Surface electromyography study on asymmetry in paravertebral muscle degeneration in patients with degenerative lumbar scoliosis

Hongru Xie #  1   2 Jianan Liu #  1 Yinchuan He #  1 Zepei Zhang  3 Hongtao Dong  4 Lin Meng  4 Jun Miao  5
Affiliations

Surface electromyography study on asymmetry in paravertebral muscle degeneration in patients with degenerative lumbar scoliosis

Hongru Xie et al. Sci Rep. .

Abstract

The asymmetry of paravertebral muscle (PVM) degeneration in degenerative lumbar scoliosis (DLS) patients has been extensively studied by imaging and histological examination and has not yet been verified by surface electromyography (sEMG) techniques.

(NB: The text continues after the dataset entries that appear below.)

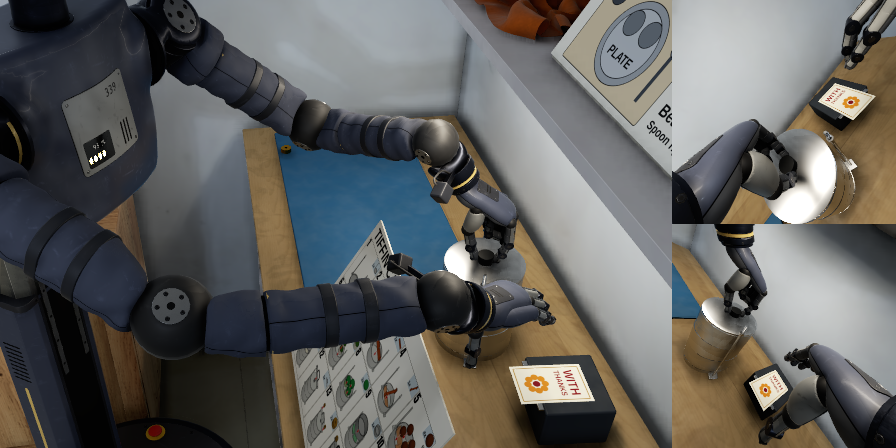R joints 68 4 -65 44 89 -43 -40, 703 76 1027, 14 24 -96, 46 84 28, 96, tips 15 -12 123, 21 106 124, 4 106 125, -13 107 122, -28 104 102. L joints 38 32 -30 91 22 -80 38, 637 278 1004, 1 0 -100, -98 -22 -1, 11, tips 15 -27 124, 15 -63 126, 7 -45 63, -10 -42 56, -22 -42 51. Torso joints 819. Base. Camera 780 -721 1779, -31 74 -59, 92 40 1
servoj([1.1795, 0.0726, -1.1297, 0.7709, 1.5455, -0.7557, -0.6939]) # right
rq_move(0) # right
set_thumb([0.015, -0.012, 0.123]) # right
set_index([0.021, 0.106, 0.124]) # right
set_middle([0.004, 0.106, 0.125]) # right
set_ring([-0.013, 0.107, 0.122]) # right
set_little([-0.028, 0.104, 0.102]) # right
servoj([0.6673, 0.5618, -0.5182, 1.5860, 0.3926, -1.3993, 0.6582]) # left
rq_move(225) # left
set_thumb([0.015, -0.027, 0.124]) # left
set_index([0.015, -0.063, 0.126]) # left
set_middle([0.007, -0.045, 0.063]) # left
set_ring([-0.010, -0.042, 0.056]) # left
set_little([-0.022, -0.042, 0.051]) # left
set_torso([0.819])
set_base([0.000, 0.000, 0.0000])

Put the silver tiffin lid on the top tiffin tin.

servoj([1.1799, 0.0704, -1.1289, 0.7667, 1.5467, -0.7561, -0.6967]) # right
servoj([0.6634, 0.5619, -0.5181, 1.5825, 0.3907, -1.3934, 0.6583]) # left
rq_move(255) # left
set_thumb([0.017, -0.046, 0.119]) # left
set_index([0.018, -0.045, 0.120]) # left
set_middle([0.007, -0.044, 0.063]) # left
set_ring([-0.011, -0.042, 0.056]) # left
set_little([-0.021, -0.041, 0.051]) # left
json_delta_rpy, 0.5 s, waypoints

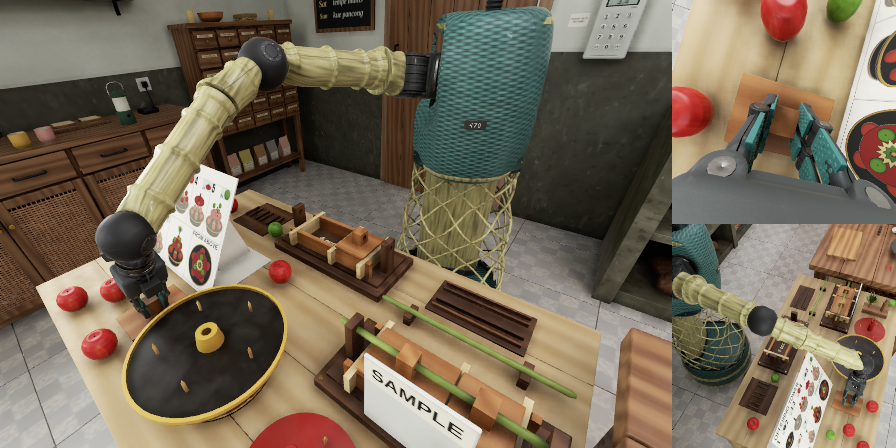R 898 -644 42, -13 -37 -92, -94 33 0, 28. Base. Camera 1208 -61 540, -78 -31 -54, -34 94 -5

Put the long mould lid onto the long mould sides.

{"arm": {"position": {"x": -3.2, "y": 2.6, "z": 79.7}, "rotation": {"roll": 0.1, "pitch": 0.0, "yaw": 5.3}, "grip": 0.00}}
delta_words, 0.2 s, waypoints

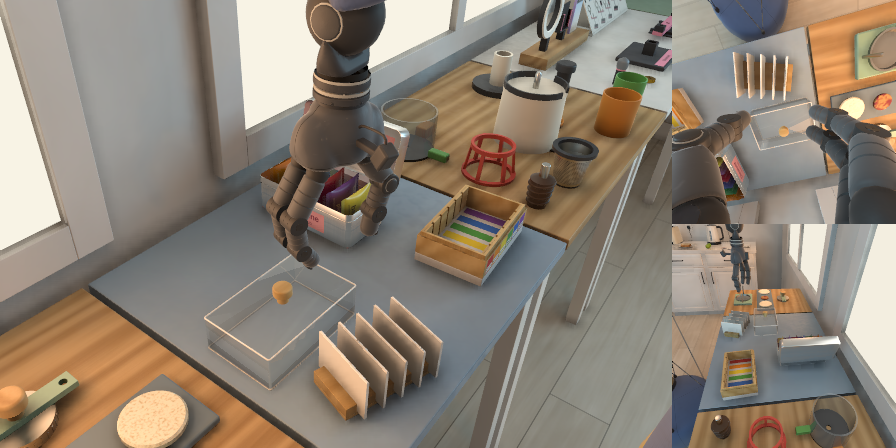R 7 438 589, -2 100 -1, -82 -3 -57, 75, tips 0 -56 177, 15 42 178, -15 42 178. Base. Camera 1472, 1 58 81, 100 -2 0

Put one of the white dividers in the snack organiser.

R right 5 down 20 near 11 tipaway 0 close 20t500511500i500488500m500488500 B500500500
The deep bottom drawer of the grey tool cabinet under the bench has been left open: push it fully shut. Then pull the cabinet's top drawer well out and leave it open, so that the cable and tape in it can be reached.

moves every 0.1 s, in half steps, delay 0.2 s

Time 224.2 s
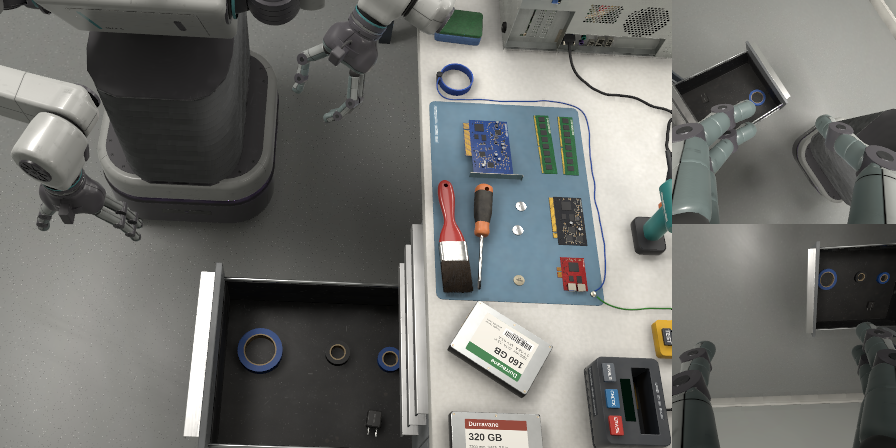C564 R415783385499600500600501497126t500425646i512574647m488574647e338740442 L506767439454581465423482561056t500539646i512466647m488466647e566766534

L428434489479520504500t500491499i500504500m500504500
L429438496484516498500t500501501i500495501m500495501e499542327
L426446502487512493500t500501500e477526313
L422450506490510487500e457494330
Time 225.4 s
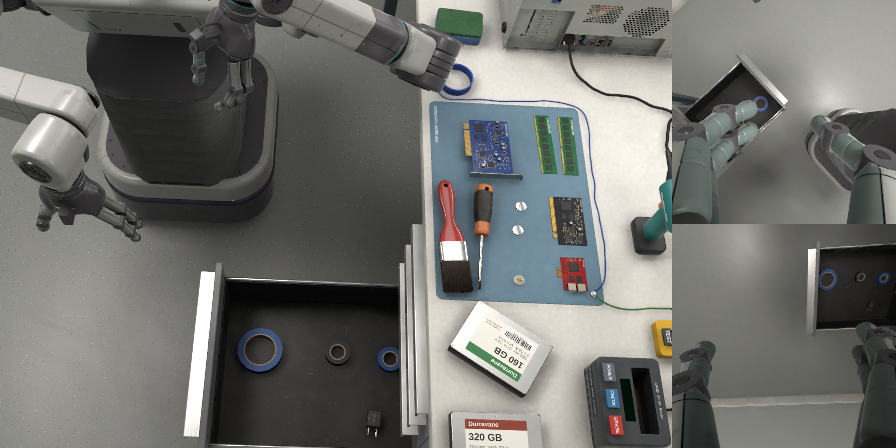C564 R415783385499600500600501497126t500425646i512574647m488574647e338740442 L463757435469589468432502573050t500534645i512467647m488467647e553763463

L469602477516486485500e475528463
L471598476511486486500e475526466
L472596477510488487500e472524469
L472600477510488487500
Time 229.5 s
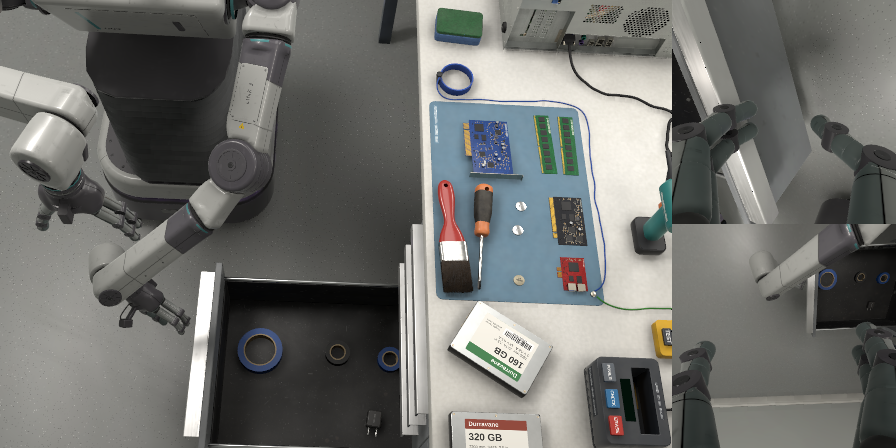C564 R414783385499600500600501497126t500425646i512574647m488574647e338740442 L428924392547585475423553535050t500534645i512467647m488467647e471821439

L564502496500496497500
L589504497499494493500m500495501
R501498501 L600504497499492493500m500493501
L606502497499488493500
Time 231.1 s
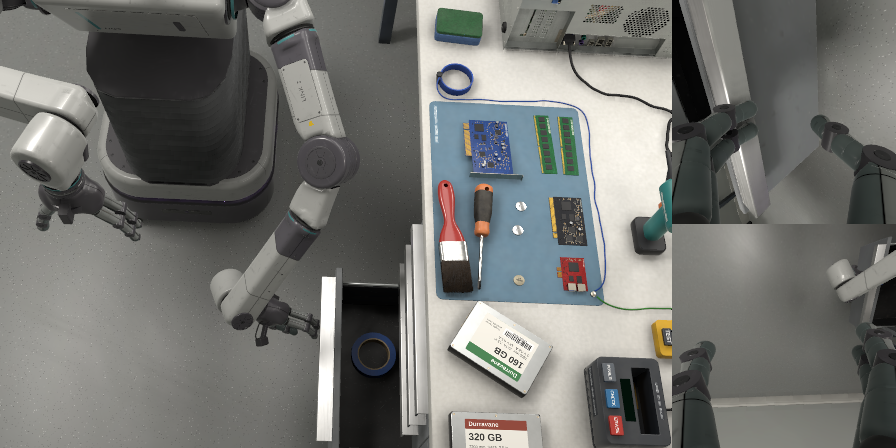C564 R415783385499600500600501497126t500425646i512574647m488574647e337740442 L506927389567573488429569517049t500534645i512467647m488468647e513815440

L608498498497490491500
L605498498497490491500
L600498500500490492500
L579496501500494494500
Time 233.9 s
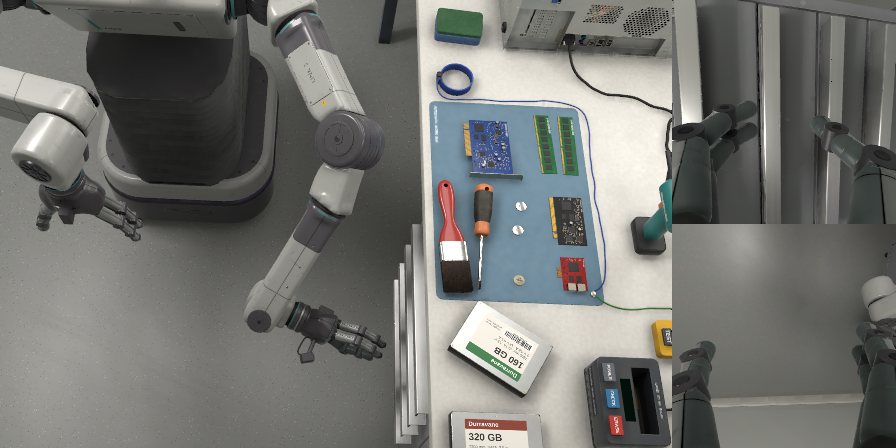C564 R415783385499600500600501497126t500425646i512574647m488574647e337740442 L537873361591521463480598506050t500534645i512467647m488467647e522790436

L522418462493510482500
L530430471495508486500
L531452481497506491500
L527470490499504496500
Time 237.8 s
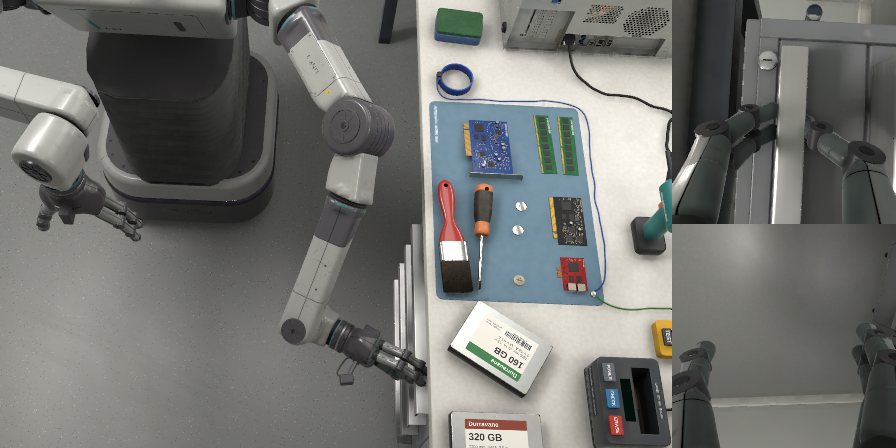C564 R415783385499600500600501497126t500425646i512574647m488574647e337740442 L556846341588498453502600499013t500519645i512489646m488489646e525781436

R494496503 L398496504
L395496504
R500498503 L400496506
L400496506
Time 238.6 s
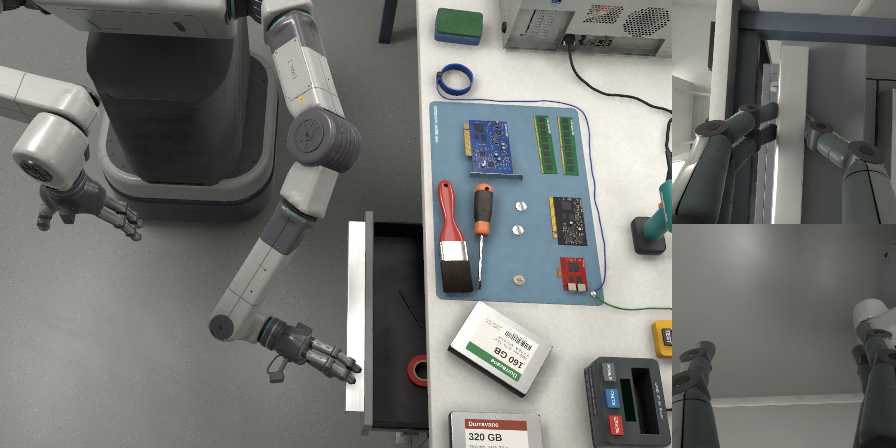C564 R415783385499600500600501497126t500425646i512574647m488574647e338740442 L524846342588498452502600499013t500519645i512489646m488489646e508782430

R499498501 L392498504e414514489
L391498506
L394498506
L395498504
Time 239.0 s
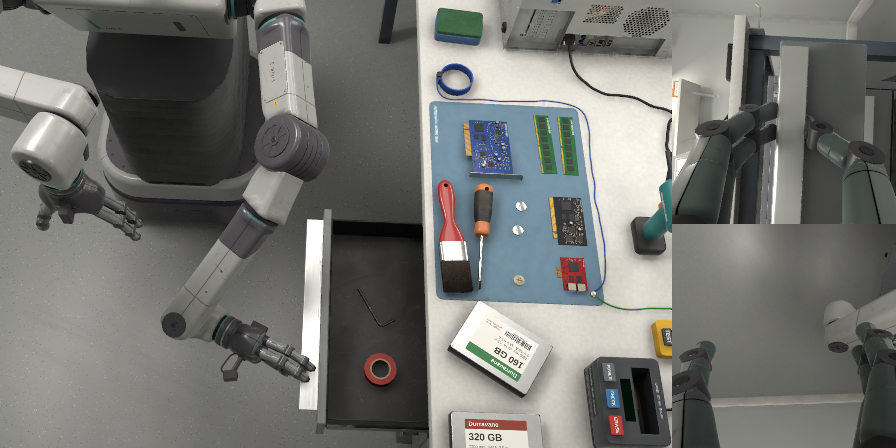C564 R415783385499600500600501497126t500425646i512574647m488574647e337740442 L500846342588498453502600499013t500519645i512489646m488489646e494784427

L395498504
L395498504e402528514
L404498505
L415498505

To study the relationship between the surface electromyography (sEMG) and degenerative characteristics of paravertebral muscles (PVMs) in patients with degenerative lumbar scoliosis (DLS). In twenty DLS patients and fifteen healthy subjects, sEMG activity of the PVMs at the level of the upper end vertebra (UEV), apical vertebra (AV) and lower end vertebra (LEV) was measured during static standing and dynamic standing forward flexion and backward extension tasks. Action segmentation was achieved according to inertial measurement unit (IMU) data. The sEMG characteristics of the PVMs on the convex and concave sides were compared, and the relationship of these data with the Cobb angle and lumbar lordotic angle (LL) was analyzed. In the DLS group, there was no difference in sEMG activity between the convex and concave sides at the UEV or AV level, but in the motion and return phases of the standing forward flexion task (P = 0.000, P = 0.015) and the maintenance and return phases of the standing backward extension task (P = 0.001, P = 0.01), there was a significant difference in sEMG activity between the convex and concave sides at the LEV level. Asymmetrical sEMG activity at the LEV level was negatively correlated with the Cobb angle (F = 93.791, P < 0.001) and LL angle (F = 65.564, P < 0.001). In the DLS group, asymmetrical sEMG activity of the PVMs appeared at the LEV level, with the concave side being more active than the convex side. This sEMG characteristics were consistent with their imaging and histological degenerative features and correlated with bone structural parameters.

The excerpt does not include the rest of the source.